Biohybrid Robots: Mushroom-Powered Electrical Control

By tapping into the natural electrical signals of mycelia, researchers have uncovered a groundbreaking method for controlling biohybrid robots that could potentially outperform their fully synthetic counterparts in adapting to their surroundings.

The team's study, titled "Sensorimotor Control of Robots Mediated by Electrophysiological Measurements of Fungal Mycelia," was recently published in Science Robotics. Anand Mishra, a research associate at the Organic Robotics Lab under the guidance of Professor Rob Shepherd from Cornell Engineering, serves as the lead author of the paper.

Professor Shepherd expressed his enthusiasm for the research, stating, "This paper marks the beginning of a series of studies that will utilize the fungal kingdom to enhance robots' autonomy by providing environmental sensing and command signals. By integrating mycelium into the robot's electronics, we enabled the biohybrid machine to detect and react to its surroundings. While light was the initial input in this study, future applications could involve chemical signals, potentially revolutionizing tasks like monitoring soil chemistry in agriculture to prevent issues like harmful algal blooms."

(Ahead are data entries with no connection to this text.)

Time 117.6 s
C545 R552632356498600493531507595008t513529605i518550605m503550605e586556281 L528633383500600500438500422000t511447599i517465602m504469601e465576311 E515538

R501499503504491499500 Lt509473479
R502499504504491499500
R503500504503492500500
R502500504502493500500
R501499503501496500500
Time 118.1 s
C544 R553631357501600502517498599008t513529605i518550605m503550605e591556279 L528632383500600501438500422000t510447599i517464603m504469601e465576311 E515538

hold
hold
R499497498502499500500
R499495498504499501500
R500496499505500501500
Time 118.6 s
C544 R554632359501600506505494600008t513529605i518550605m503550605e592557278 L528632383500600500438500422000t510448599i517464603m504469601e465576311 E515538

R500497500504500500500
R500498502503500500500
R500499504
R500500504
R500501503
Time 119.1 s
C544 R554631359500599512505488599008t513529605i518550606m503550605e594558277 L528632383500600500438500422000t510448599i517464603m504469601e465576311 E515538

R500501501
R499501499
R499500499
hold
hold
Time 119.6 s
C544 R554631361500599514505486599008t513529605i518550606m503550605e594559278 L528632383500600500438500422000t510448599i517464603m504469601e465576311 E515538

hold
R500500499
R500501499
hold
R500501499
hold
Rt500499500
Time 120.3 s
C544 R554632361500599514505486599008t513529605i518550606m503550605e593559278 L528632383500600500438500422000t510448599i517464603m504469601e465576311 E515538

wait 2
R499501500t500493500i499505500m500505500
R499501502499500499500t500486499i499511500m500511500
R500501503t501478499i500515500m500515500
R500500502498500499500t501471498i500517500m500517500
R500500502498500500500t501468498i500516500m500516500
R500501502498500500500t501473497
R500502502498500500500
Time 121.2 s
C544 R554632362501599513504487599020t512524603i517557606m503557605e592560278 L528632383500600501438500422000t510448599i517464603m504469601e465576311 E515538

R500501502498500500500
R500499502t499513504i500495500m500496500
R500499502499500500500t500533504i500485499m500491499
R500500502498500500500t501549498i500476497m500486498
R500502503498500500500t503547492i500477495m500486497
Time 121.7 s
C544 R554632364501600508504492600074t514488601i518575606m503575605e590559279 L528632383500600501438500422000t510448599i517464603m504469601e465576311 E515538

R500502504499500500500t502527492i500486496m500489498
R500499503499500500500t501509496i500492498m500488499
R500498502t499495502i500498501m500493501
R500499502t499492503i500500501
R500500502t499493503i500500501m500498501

In the quest to develop advanced robots, engineers have often drawn inspiration from the animal kingdom, creating machines that mirror the movement, environmental awareness, and self-regulation mechanisms found in living organisms. While some robots have integrated living components, such as muscle tissue cells, maintaining the health and functionality of these complex biological systems poses significant challenges. Keeping a robot "alive" is no simple feat.

Mycelia, the underground network of fungi that supports mushroom growth, offer a range of benefits for biohybrid robots. These structures thrive in harsh environments and possess the remarkable ability to detect and respond to various chemical and biological cues.

Anand Mishra elaborated on the advantages of incorporating living systems into robotics, stating, "Unlike passive synthetic sensors that serve a single purpose, living systems exhibit responsiveness to touch, light, heat, and even unknown stimuli. This adaptability is crucial for robots operating in unpredictable environments. By harnessing the capabilities of living organisms, future robots can effectively respond to unforeseen challenges."